Y de alguna forma, este argumento llegaba a parecer irrefutable, puesto que en un habla se tiende a la economía del lenguaje. Pero, como ya hemos comprobado con la introducción de este pequeño ensayo, no ocurre así, ya que el masculino genérico, no es tan genérico como debiera ser. (Si has pensado en alguna mujer al principio, significa que al menos vamos por buen camino). Y esto en parte se debe a las circunstancias históricas que han acompañado tanto al hombre como a la mujer a lo largo de toda su existencia. (O casi, ya que en las sociedades prehistóricas podemos hablar de una igualdad relativa entre ambos sexos).

Mientras que la mujer ha tenido como principales ocupaciones el cuidado de los hijos, la costura, la atención a las tareas del hogar, y, en los últimos tiempos quizás la música o las letras (por supuesto sin recibir la visibilidad que merecieran), los hombres siempre se han ocupado de hacer historia. De la política, la ciencia, la filosofía, la tecnología o la historia. Conocemos a Bismarck, Einstein, Aristóteles, Steve Jobs o Manetón pero no conocemos a Rosa Luxemburgo, Rosalind Franklin, Hipatia de Alejandría, Ellen Swallow o Margaret Cavendish.

Y por supuesto, que este hecho no va a cambiar por decir científicos y científicas, pero sí deja en evidencia que el masculino genérico no es genérico, sino un uso de la lengua despótico hacia el sexo femenino, que no es sino consecuencia directa de la falocracia histórica.

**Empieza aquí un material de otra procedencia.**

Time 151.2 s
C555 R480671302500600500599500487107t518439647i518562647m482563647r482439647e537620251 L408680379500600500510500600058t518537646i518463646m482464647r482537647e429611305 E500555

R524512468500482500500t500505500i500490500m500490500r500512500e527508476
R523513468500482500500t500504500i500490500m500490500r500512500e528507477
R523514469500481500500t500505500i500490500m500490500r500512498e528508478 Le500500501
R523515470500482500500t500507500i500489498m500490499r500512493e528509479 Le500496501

Por otro lado, hemos de tener en cuenta también, que para un hombre llega a ser incluso una ofensa que se use algo parecido al femenino genérico, o que, cuando los varones empezaron a irrumpir, hace aproximadamente un siglo, en tareas hasta entonces consideradas de mujeres, como por ejemplo, modista, se creó el término modisto. Y no es la misma la concepción que se tiene de modista (mujer que cose), a la de modisto, (diseñador de alta costura).

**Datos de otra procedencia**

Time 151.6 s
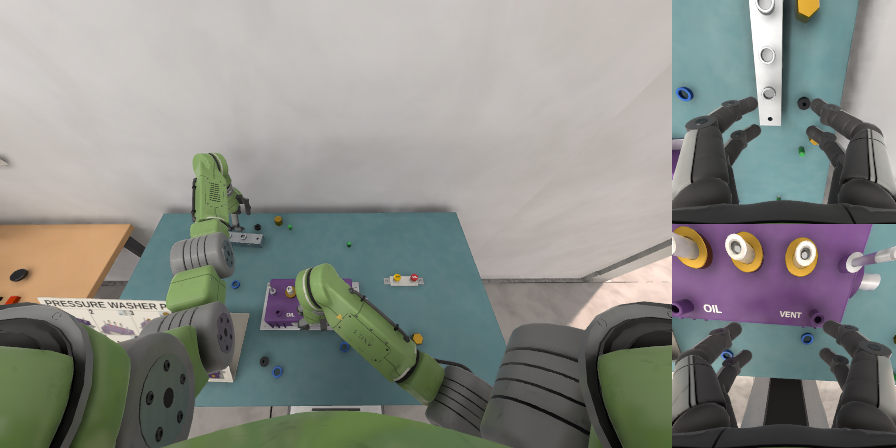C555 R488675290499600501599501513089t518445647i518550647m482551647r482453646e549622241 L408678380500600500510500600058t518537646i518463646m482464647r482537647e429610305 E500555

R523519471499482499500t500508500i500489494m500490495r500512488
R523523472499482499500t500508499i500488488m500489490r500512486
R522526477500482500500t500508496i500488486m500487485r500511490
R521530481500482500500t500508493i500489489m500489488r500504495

No obstante, cuando se intentan crear términos como médica, jueza o gerenta, a todos nos “chirrían” los oídos. Dicho esto, también quiero remarcar que palabras como portavozas, miembras o jóvenas, me parecen un disparate bastante perfectible, pues siempre se puede decir la portavoz, la miembro o la joven.

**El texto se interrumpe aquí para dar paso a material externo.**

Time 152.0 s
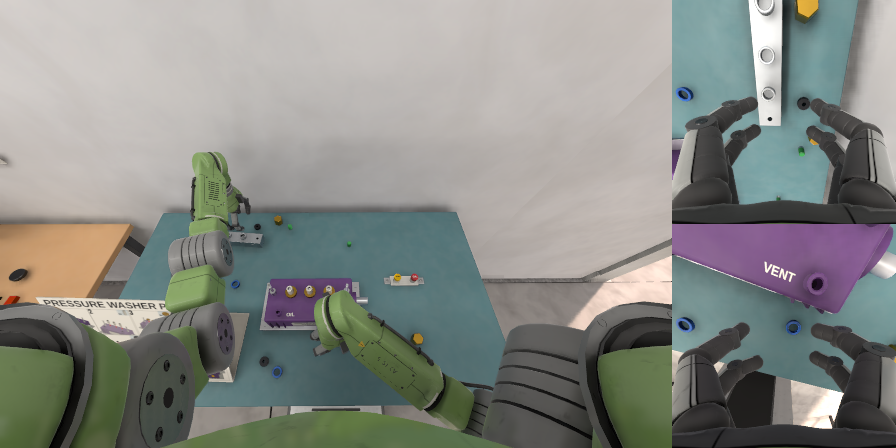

En conclusión, pienso que la sociedad en general debe reflexionar acerca de los estereotipos de género escondidos en el lenguaje, y, aunque quizás la acentuación de ambos géneros o la repetición instantánea de todos los determinantes que componen el español no sea la mejor solución, como colectivo feminista que abiertamente deberíamos ser todos los que creemos en la igualdad de la mujer y el hombre, hemos de pensar en una solución técnica que abogue tanto por la economía natural del lenguaje como por los derechos de las mujeres para verse representadas en determinadas palabras.

Y ahora, ¿me incluyes?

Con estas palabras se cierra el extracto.